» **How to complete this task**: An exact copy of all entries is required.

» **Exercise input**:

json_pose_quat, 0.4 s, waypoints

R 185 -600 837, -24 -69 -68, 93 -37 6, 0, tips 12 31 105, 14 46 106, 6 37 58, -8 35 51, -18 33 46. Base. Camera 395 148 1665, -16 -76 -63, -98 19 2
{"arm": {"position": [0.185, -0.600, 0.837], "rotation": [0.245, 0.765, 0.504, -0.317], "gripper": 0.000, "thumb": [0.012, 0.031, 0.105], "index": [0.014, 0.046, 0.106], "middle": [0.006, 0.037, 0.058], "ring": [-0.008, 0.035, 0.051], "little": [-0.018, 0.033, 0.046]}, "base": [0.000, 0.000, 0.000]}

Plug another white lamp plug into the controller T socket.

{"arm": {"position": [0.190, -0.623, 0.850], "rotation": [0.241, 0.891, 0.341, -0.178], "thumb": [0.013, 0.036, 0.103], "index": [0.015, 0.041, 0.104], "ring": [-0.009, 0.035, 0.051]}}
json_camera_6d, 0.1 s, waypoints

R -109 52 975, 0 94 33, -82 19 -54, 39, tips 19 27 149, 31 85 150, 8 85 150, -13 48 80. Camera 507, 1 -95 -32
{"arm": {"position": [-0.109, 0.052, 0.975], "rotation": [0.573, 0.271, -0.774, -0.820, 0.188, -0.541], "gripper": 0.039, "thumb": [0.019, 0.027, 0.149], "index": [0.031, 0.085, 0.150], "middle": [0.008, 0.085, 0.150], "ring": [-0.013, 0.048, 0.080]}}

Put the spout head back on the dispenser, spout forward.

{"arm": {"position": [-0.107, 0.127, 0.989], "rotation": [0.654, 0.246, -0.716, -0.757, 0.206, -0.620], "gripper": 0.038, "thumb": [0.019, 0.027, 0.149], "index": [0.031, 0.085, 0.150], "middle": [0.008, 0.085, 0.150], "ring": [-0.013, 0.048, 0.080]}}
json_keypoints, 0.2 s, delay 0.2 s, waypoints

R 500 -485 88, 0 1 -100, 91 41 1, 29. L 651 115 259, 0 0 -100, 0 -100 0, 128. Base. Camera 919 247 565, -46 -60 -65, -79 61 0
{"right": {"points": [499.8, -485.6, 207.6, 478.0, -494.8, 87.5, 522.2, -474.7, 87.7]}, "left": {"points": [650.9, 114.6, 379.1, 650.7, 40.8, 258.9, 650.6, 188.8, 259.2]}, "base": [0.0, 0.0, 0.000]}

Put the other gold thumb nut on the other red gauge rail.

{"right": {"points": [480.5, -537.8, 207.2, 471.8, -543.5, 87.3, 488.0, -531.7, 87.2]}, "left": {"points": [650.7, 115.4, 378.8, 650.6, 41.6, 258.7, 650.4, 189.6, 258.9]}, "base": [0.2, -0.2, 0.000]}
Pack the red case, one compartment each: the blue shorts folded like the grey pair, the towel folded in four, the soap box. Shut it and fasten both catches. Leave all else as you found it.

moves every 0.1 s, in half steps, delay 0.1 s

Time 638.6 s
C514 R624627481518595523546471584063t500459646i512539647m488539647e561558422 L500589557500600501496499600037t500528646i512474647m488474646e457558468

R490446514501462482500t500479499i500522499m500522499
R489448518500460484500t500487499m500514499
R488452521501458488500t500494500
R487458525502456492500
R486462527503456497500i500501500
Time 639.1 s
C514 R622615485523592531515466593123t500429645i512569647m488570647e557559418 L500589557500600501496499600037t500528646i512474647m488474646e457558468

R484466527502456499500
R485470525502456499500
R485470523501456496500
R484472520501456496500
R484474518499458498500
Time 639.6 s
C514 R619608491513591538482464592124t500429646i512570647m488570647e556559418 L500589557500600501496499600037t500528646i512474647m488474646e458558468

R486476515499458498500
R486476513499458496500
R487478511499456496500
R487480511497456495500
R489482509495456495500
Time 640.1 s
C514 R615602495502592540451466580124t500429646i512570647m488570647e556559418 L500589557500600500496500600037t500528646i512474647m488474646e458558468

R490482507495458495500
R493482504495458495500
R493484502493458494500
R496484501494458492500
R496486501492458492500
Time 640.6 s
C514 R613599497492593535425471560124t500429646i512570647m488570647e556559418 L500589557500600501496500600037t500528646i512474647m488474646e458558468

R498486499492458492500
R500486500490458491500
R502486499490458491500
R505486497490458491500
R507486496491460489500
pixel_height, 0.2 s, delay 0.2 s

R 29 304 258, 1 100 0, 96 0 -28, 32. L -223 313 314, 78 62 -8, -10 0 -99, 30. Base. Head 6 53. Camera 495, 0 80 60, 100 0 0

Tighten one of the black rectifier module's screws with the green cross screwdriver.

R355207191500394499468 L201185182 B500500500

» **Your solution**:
json_pose_quat, 0.4 s, waypoints

R 185 -600 837, -24 -69 -68, 93 -37 6, 0, tips 12 31 105, 14 46 106, 6 37 58, -8 35 51, -18 33 46. Base. Camera 395 148 1665, -16 -76 -63, -98 19 2
{"arm": {"position": [0.185, -0.600, 0.837], "rotation": [0.245, 0.765, 0.504, -0.317], "gripper": 0.000, "thumb": [0.012, 0.031, 0.105], "index": [0.014, 0.046, 0.106], "middle": [0.006, 0.037, 0.058], "ring": [-0.008, 0.035, 0.051], "little": [-0.018, 0.033, 0.046]}, "base": [0.000, 0.000, 0.000]}

Plug another white lamp plug into the controller T socket.

{"arm": {"position": [0.190, -0.623, 0.850], "rotation": [0.241, 0.891, 0.341, -0.178], "thumb": [0.013, 0.036, 0.103], "index": [0.015, 0.041, 0.104], "ring": [-0.009, 0.035, 0.051]}}
json_camera_6d, 0.1 s, waypoints

R -109 52 975, 0 94 33, -82 19 -54, 39, tips 19 27 149, 31 85 150, 8 85 150, -13 48 80. Camera 507, 1 -95 -32
{"arm": {"position": [-0.109, 0.052, 0.975], "rotation": [0.573, 0.271, -0.774, -0.820, 0.188, -0.541], "gripper": 0.039, "thumb": [0.019, 0.027, 0.149], "index": [0.031, 0.085, 0.150], "middle": [0.008, 0.085, 0.150], "ring": [-0.013, 0.048, 0.080]}}

Put the spout head back on the dispenser, spout forward.

{"arm": {"position": [-0.107, 0.127, 0.989], "rotation": [0.654, 0.246, -0.716, -0.757, 0.206, -0.620], "gripper": 0.038, "thumb": [0.019, 0.027, 0.149], "index": [0.031, 0.085, 0.150], "middle": [0.008, 0.085, 0.150], "ring": [-0.013, 0.048, 0.080]}}
json_keypoints, 0.2 s, delay 0.2 s, waypoints

R 500 -485 88, 0 1 -100, 91 41 1, 29. L 651 115 259, 0 0 -100, 0 -100 0, 128. Base. Camera 919 247 565, -46 -60 -65, -79 61 0
{"right": {"points": [499.8, -485.6, 207.6, 478.0, -494.8, 87.5, 522.2, -474.7, 87.7]}, "left": {"points": [650.9, 114.6, 379.1, 650.7, 40.8, 258.9, 650.6, 188.8, 259.2]}, "base": [0.0, 0.0, 0.000]}

Put the other gold thumb nut on the other red gauge rail.

{"right": {"points": [480.5, -537.8, 207.2, 471.8, -543.5, 87.3, 488.0, -531.7, 87.2]}, "left": {"points": [650.7, 115.4, 378.8, 650.6, 41.6, 258.7, 650.4, 189.6, 258.9]}, "base": [0.2, -0.2, 0.000]}
Pack the red case, one compartment each: the blue shorts folded like the grey pair, the towel folded in four, the soap box. Shut it and fasten both catches. Leave all else as you found it.

moves every 0.1 s, in half steps, delay 0.1 s

Time 638.6 s
C514 R624627481518595523546471584063t500459646i512539647m488539647e561558422 L500589557500600501496499600037t500528646i512474647m488474646e457558468

R490446514501462482500t500479499i500522499m500522499
R489448518500460484500t500487499m500514499
R488452521501458488500t500494500
R487458525502456492500
R486462527503456497500i500501500
Time 639.1 s
C514 R622615485523592531515466593123t500429645i512569647m488570647e557559418 L500589557500600501496499600037t500528646i512474647m488474646e457558468

R484466527502456499500
R485470525502456499500
R485470523501456496500
R484472520501456496500
R484474518499458498500
Time 639.6 s
C514 R619608491513591538482464592124t500429646i512570647m488570647e556559418 L500589557500600501496499600037t500528646i512474647m488474646e458558468

R486476515499458498500
R486476513499458496500
R487478511499456496500
R487480511497456495500
R489482509495456495500
Time 640.1 s
C514 R615602495502592540451466580124t500429646i512570647m488570647e556559418 L500589557500600500496500600037t500528646i512474647m488474646e458558468

R490482507495458495500
R493482504495458495500
R493484502493458494500
R496484501494458492500
R496486501492458492500
Time 640.6 s
C514 R613599497492593535425471560124t500429646i512570647m488570647e556559418 L500589557500600501496500600037t500528646i512474647m488474646e458558468

R498486499492458492500
R500486500490458491500
R502486499490458491500
R505486497490458491500
R507486496491460489500
pixel_height, 0.2 s, delay 0.2 s

R 29 304 258, 1 100 0, 96 0 -28, 32. L -223 313 314, 78 62 -8, -10 0 -99, 30. Base. Head 6 53. Camera 495, 0 80 60, 100 0 0

Tighten one of the black rectifier module's screws with the green cross screwdriver.

R355207191500394499468 L201185182 B500500500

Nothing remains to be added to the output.